A thousand police officers have been mobilised to ensure strict border controls and state-owned rail company Deutsche Bahn suspended services to and from the affected areas.

Interior Minister Horst Seehofer announced last Thursday that the states of Bavaria and Saxony had asked the government "to class Tyrol and border regions of the Czech Republic as virus mutation areas, and to implement border controls" and that German Chancellor Angela Merkel had agreed to do so from yesterday.

Germany last month banned most travellers from countries classed as places hardest hit by new and more contagious virus variants. These include Britain, South Africa, Brazil and Portugal.

Only a handful of exceptions are allowed to enter Germany from these countries, including returning Germans and essential workers such as doctors. Trade links will also be maintained.

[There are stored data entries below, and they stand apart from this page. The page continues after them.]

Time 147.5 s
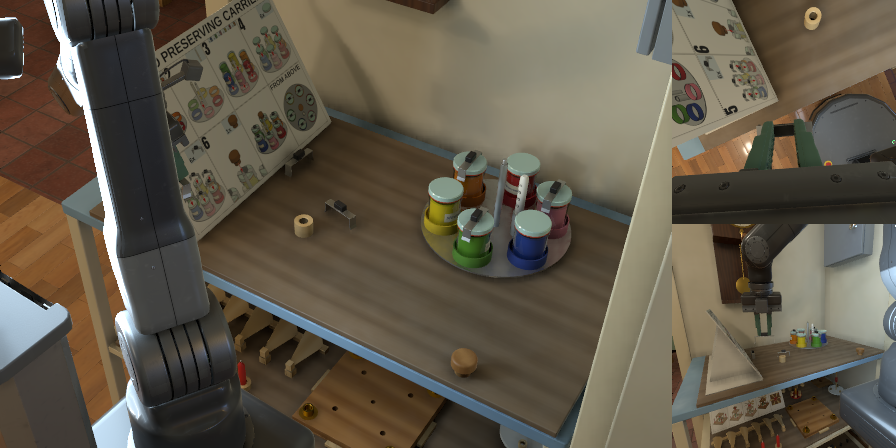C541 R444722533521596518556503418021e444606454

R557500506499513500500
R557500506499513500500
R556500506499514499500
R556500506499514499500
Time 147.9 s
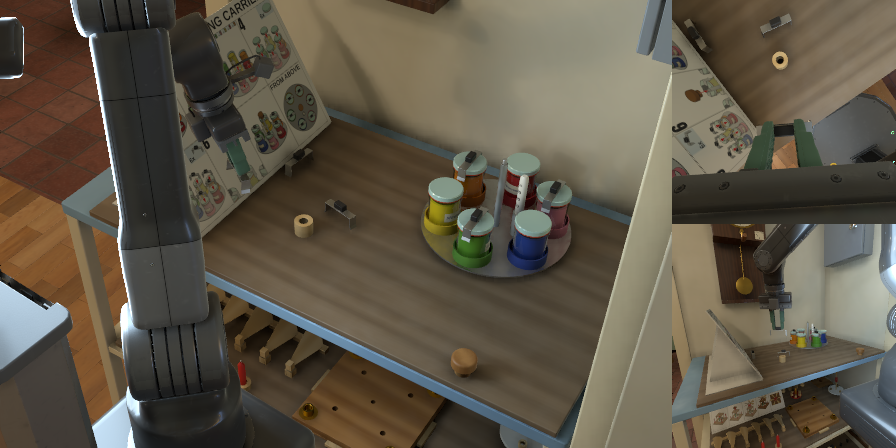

Europe's biggest economy has halved its daily infection rate after more than two months of painful curbs that shuttered most shops, schools and restaurants.

But fears are growing that the positive trend could be compromised by travellers from border regions that are reporting sky-high case rates.

Dr Merkel's government is, in particular, concerned by the South African variant circulating in Tyrol and the British variant in the Czech Republic.

Three Czech cantons, including two on the German border, were placed under lockdown last Thursday due to the prevalence of the British Covid-19 variant.

In some Bavarian border towns, that variant now accounts for half of the new Covid-19 cases.

Slovakia, another country hard hit by Covid-19 variants, was also subject to restrictions from yesterday, though it does not share a land border with Germany.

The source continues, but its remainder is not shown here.